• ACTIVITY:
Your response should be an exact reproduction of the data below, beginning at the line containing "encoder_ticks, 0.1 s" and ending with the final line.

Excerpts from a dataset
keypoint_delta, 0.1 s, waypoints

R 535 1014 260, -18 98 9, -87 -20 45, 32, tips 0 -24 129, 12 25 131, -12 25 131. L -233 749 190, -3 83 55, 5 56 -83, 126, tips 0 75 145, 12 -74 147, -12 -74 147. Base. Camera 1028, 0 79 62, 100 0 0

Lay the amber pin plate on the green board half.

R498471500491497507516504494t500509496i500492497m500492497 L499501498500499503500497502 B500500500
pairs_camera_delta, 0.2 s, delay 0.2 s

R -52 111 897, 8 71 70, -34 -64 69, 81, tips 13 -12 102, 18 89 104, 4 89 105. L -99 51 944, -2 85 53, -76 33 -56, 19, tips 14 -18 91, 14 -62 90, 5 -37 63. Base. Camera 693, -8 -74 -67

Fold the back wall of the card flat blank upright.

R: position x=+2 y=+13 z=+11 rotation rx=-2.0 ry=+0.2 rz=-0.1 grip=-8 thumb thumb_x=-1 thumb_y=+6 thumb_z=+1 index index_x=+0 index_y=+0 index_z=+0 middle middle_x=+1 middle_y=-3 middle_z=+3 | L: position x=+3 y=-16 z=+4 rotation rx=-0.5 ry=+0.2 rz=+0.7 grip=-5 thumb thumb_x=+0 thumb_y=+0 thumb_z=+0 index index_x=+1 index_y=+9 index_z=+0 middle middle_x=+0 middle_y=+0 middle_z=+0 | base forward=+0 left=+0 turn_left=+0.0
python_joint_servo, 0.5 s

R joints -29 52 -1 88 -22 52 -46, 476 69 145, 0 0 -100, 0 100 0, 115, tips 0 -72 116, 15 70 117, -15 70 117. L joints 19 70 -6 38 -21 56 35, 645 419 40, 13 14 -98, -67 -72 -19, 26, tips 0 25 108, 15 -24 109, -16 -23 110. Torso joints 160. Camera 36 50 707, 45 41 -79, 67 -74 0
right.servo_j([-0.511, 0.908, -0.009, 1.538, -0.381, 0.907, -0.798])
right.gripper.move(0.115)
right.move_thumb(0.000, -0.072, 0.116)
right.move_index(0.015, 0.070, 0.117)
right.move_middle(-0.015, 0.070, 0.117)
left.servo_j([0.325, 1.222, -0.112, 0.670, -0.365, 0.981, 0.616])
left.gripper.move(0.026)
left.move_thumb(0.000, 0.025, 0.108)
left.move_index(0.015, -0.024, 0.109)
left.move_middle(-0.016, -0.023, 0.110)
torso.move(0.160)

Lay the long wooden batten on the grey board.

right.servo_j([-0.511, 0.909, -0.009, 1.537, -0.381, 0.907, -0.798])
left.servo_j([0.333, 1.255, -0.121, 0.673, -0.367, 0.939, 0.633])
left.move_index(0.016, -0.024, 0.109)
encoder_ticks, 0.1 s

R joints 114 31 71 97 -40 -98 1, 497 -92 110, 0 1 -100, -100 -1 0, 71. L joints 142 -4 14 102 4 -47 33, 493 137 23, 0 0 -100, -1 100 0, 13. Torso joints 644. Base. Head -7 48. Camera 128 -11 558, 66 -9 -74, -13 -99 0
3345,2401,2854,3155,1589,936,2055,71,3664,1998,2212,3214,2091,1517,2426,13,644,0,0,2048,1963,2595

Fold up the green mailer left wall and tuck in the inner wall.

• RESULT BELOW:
encoder_ticks, 0.1 s

R joints 114 31 71 97 -40 -98 1, 497 -92 110, 0 1 -100, -100 -1 0, 71. L joints 142 -4 14 102 4 -47 33, 493 137 23, 0 0 -100, -1 100 0, 13. Torso joints 644. Base. Head -7 48. Camera 128 -11 558, 66 -9 -74, -13 -99 0
3345,2401,2854,3155,1589,936,2055,71,3664,1998,2212,3214,2091,1517,2426,13,644,0,0,2048,1963,2595

Fold up the green mailer left wall and tuck in the inner wall.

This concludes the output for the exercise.